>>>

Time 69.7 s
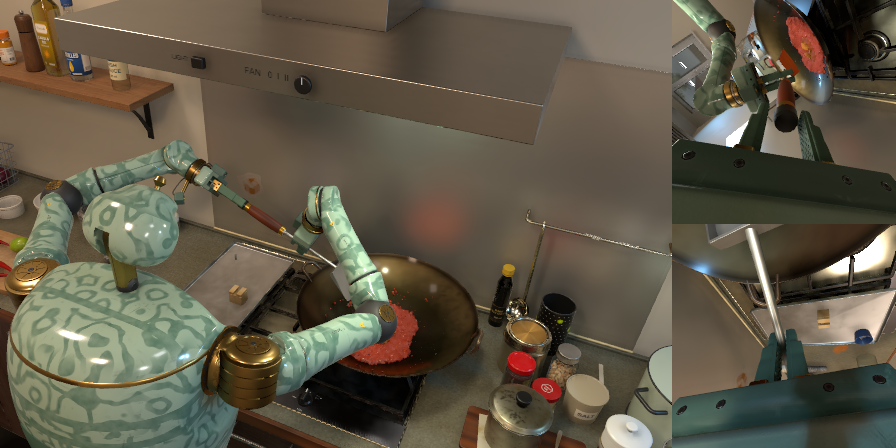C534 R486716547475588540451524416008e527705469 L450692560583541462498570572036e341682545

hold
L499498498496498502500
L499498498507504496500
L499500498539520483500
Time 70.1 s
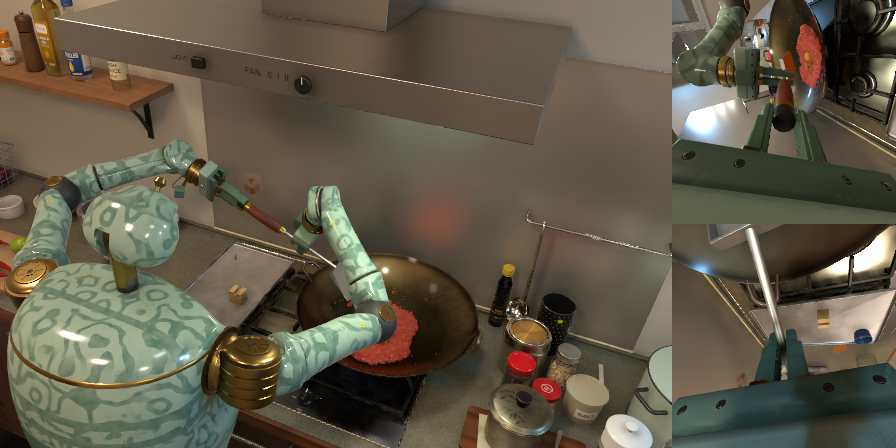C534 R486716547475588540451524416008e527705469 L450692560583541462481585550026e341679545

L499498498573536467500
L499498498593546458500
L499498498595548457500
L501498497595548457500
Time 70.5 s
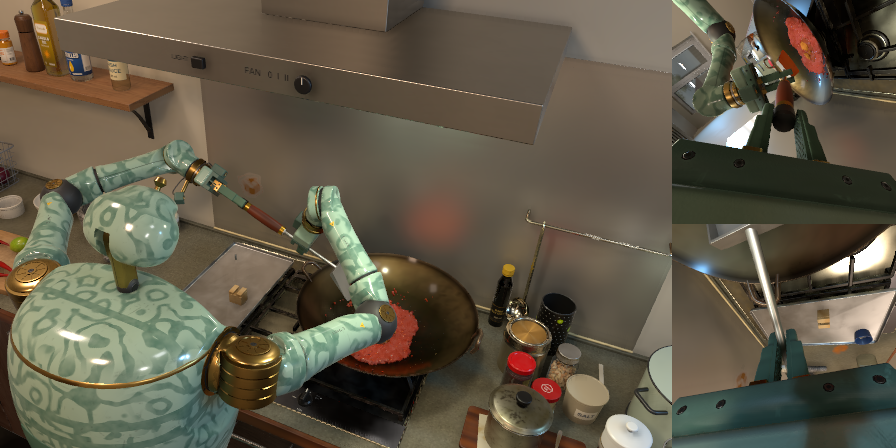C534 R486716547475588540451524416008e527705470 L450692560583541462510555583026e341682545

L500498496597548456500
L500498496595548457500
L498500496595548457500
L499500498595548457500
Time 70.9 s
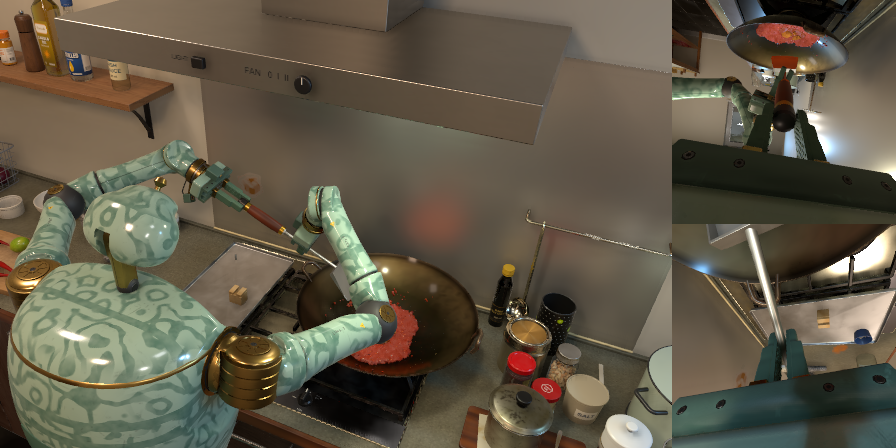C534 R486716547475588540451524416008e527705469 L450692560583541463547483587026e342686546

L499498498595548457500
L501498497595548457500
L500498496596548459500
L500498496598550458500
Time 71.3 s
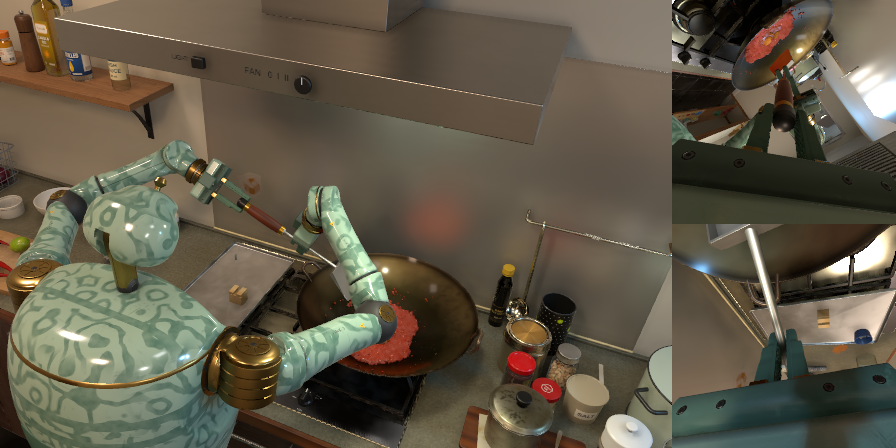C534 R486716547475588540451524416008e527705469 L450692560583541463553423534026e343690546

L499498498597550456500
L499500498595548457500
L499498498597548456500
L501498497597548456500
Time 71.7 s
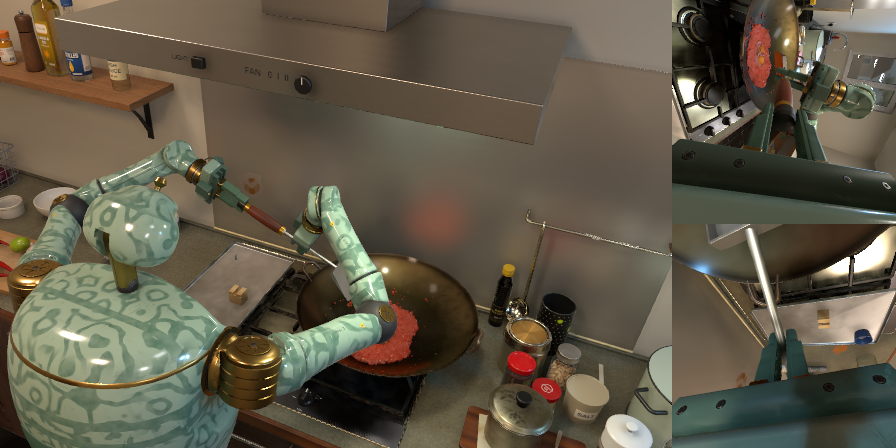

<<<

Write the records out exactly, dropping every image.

Time 69.7 s
C534 R486716547475588540451524416008e527705469 L450692560583541462498570572036e341682545

hold
L499498498496498502500
L499498498507504496500
L499500498539520483500
Time 70.1 s
C534 R486716547475588540451524416008e527705469 L450692560583541462481585550026e341679545

L499498498573536467500
L499498498593546458500
L499498498595548457500
L501498497595548457500
Time 70.5 s
C534 R486716547475588540451524416008e527705470 L450692560583541462510555583026e341682545

L500498496597548456500
L500498496595548457500
L498500496595548457500
L499500498595548457500
Time 70.9 s
C534 R486716547475588540451524416008e527705469 L450692560583541463547483587026e342686546

L499498498595548457500
L501498497595548457500
L500498496596548459500
L500498496598550458500
Time 71.3 s
C534 R486716547475588540451524416008e527705469 L450692560583541463553423534026e343690546

L499498498597550456500
L499500498595548457500
L499498498597548456500
L501498497597548456500
Time 71.7 s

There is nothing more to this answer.